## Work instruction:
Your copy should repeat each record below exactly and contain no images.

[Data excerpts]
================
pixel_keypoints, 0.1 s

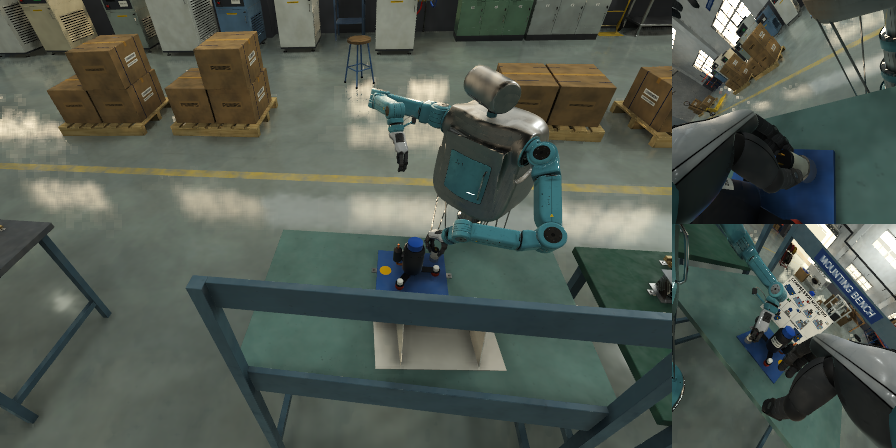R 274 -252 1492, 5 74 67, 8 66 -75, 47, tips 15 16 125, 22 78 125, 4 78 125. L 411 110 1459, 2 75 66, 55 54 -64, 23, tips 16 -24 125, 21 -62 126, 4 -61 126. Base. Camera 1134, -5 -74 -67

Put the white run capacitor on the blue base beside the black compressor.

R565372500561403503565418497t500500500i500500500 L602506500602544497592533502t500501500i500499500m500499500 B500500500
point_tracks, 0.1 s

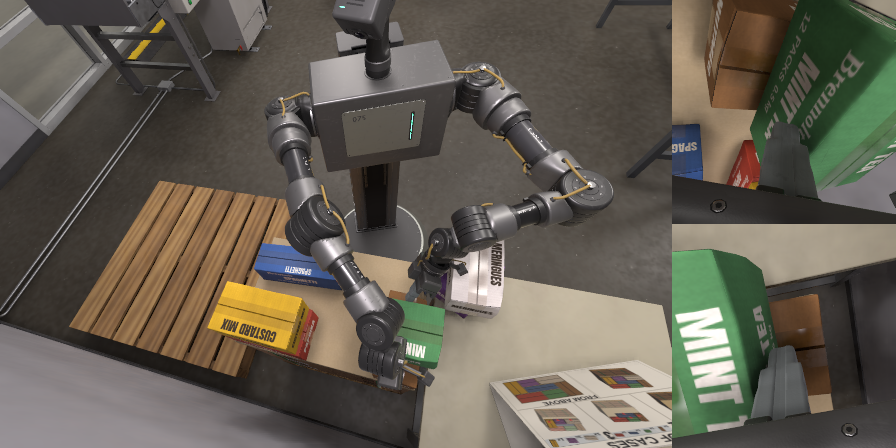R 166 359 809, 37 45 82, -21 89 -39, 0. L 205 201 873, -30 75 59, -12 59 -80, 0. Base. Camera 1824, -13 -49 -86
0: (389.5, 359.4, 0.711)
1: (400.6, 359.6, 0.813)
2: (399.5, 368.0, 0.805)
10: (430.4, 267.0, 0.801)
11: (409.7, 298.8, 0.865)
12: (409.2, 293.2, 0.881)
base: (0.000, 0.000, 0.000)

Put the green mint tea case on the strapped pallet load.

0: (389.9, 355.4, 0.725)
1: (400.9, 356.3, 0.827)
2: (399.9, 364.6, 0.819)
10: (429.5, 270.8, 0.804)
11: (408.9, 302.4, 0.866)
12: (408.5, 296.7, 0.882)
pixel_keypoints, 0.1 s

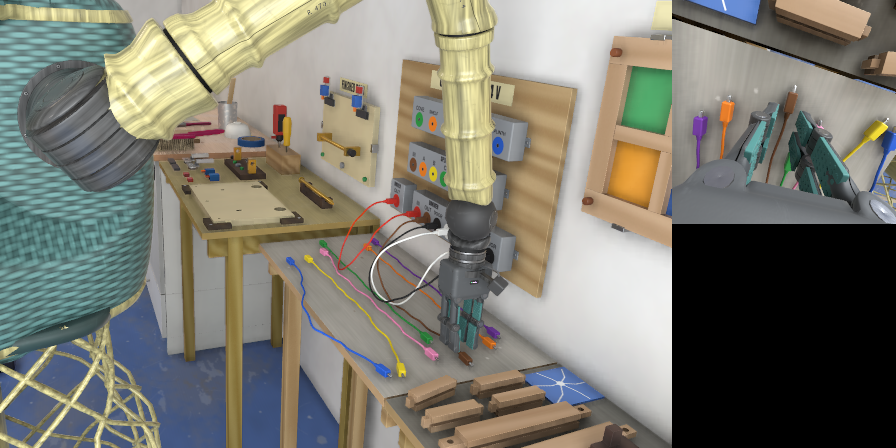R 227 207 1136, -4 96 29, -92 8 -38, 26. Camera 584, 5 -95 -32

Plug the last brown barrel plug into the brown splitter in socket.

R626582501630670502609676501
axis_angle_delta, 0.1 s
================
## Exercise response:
pixel_keypoints, 0.1 s

R 274 -252 1492, 5 74 67, 8 66 -75, 47, tips 15 16 125, 22 78 125, 4 78 125. L 411 110 1459, 2 75 66, 55 54 -64, 23, tips 16 -24 125, 21 -62 126, 4 -61 126. Base. Camera 1134, -5 -74 -67

Put the white run capacitor on the blue base beside the black compressor.

R565372500561403503565418497t500500500i500500500 L602506500602544497592533502t500501500i500499500m500499500 B500500500
point_tracks, 0.1 s

R 166 359 809, 37 45 82, -21 89 -39, 0. L 205 201 873, -30 75 59, -12 59 -80, 0. Base. Camera 1824, -13 -49 -86
0: (389.5, 359.4, 0.711)
1: (400.6, 359.6, 0.813)
2: (399.5, 368.0, 0.805)
10: (430.4, 267.0, 0.801)
11: (409.7, 298.8, 0.865)
12: (409.2, 293.2, 0.881)
base: (0.000, 0.000, 0.000)

Put the green mint tea case on the strapped pallet load.

0: (389.9, 355.4, 0.725)
1: (400.9, 356.3, 0.827)
2: (399.9, 364.6, 0.819)
10: (429.5, 270.8, 0.804)
11: (408.9, 302.4, 0.866)
12: (408.5, 296.7, 0.882)
pixel_keypoints, 0.1 s

R 227 207 1136, -4 96 29, -92 8 -38, 26. Camera 584, 5 -95 -32

Plug the last brown barrel plug into the brown splitter in socket.

R626582501630670502609676501
axis_angle_delta, 0.1 s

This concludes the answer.